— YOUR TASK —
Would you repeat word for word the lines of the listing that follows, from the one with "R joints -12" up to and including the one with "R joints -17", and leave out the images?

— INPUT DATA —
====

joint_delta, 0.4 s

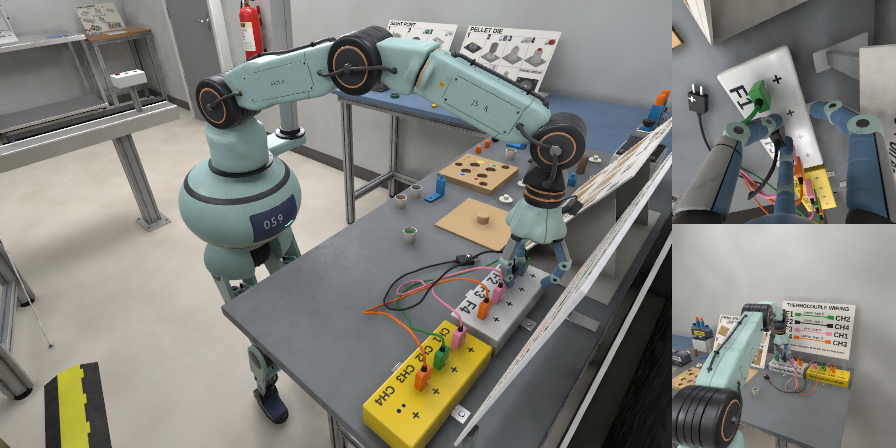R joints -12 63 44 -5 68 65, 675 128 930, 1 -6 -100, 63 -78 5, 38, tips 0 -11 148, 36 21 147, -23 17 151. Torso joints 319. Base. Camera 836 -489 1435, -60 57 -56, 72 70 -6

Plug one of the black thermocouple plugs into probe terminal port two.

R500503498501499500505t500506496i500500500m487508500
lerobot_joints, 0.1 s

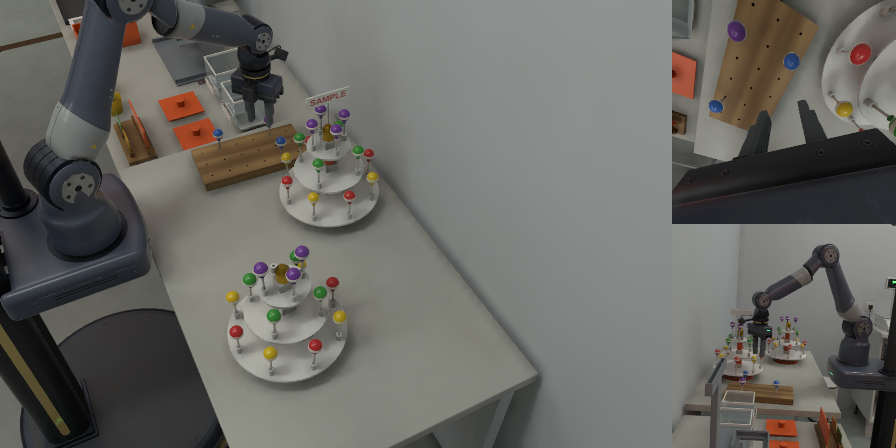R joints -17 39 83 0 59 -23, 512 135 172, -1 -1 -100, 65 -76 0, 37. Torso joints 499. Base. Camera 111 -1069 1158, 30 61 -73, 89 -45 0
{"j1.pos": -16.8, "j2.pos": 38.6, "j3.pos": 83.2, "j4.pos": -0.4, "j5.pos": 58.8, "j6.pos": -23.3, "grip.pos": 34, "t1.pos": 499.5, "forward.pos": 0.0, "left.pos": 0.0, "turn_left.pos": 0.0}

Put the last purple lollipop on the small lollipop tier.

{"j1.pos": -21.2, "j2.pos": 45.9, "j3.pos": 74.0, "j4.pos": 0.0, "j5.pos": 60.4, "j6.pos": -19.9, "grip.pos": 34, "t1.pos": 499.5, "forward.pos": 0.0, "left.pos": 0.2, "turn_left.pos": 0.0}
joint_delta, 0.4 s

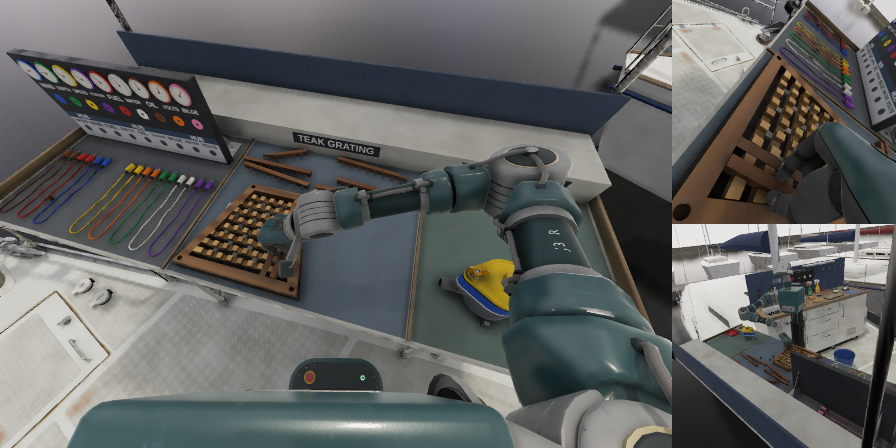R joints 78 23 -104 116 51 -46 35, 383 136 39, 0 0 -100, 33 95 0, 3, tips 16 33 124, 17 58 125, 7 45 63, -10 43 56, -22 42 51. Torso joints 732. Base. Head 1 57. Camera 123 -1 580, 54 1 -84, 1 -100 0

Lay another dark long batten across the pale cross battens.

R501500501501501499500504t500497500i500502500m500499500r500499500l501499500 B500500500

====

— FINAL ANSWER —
R joints -12 63 44 -5 68 65, 675 128 930, 1 -6 -100, 63 -78 5, 38, tips 0 -11 148, 36 21 147, -23 17 151. Torso joints 319. Base. Camera 836 -489 1435, -60 57 -56, 72 70 -6

Plug one of the black thermocouple plugs into probe terminal port two.

R500503498501499500505t500506496i500500500m487508500
lerobot_joints, 0.1 s

R joints -17 39 83 0 59 -23, 512 135 172, -1 -1 -100, 65 -76 0, 37. Torso joints 499. Base. Camera 111 -1069 1158, 30 61 -73, 89 -45 0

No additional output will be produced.